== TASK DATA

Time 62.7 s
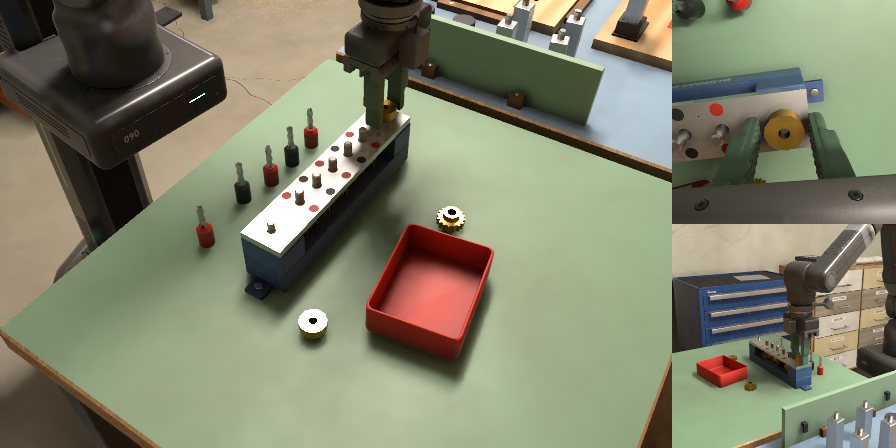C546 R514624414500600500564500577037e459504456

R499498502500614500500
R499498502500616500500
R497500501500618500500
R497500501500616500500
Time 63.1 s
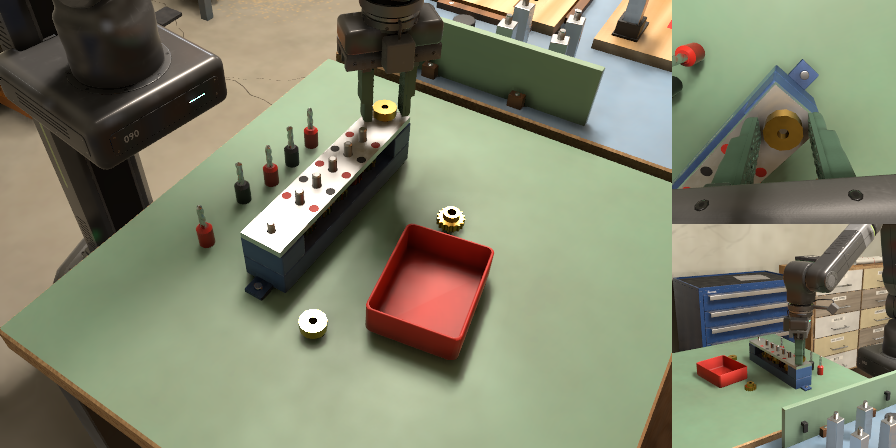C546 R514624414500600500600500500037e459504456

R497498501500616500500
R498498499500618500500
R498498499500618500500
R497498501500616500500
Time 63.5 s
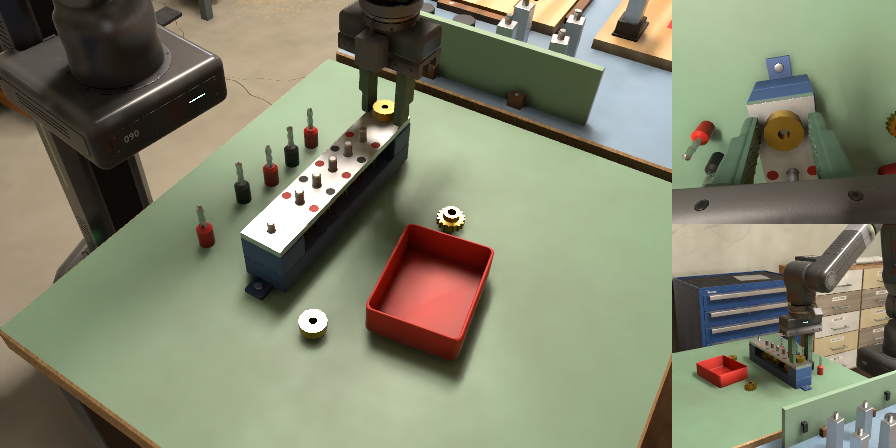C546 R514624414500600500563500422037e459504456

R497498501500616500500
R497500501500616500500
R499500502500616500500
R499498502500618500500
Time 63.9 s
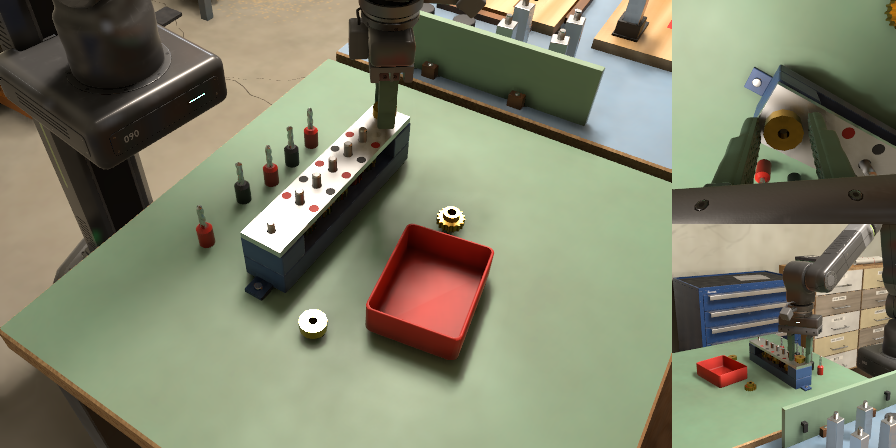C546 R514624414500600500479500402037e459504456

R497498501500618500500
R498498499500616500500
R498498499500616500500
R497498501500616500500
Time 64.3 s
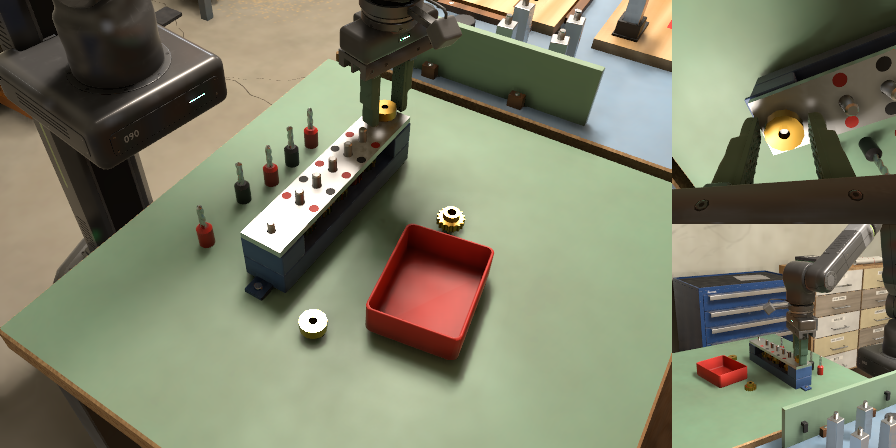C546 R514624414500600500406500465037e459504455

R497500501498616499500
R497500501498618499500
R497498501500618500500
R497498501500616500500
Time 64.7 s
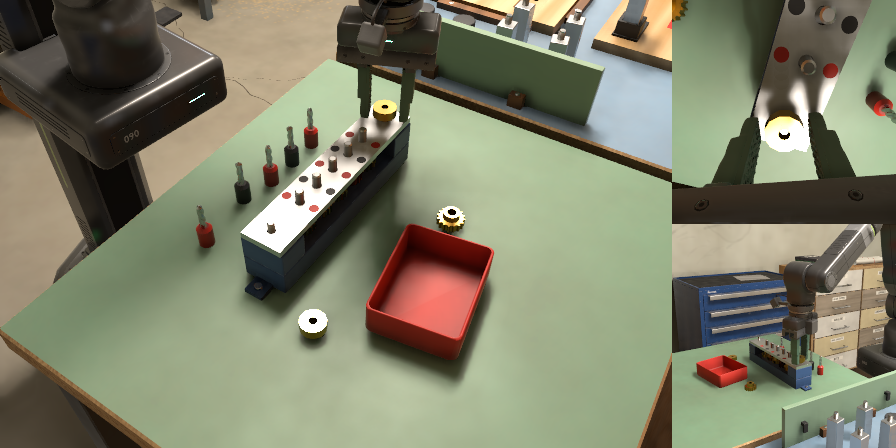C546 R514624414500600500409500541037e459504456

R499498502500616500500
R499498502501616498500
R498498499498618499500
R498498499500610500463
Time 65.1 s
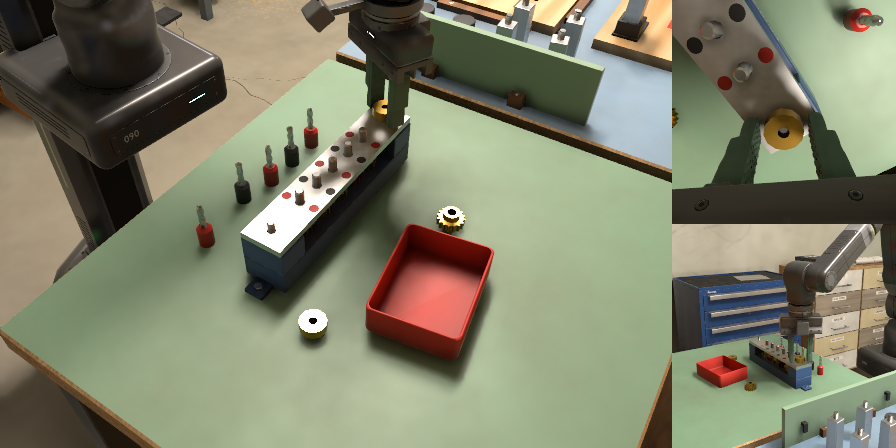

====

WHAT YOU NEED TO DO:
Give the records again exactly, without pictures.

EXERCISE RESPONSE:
Time 62.7 s
C546 R514624414500600500564500577037e459504456

R499498502500614500500
R499498502500616500500
R497500501500618500500
R497500501500616500500
Time 63.1 s
C546 R514624414500600500600500500037e459504456

R497498501500616500500
R498498499500618500500
R498498499500618500500
R497498501500616500500
Time 63.5 s
C546 R514624414500600500563500422037e459504456

R497498501500616500500
R497500501500616500500
R499500502500616500500
R499498502500618500500
Time 63.9 s
C546 R514624414500600500479500402037e459504456

R497498501500618500500
R498498499500616500500
R498498499500616500500
R497498501500616500500
Time 64.3 s
C546 R514624414500600500406500465037e459504455

R497500501498616499500
R497500501498618499500
R497498501500618500500
R497498501500616500500
Time 64.7 s
C546 R514624414500600500409500541037e459504456

R499498502500616500500
R499498502501616498500
R498498499498618499500
R498498499500610500463
Time 65.1 s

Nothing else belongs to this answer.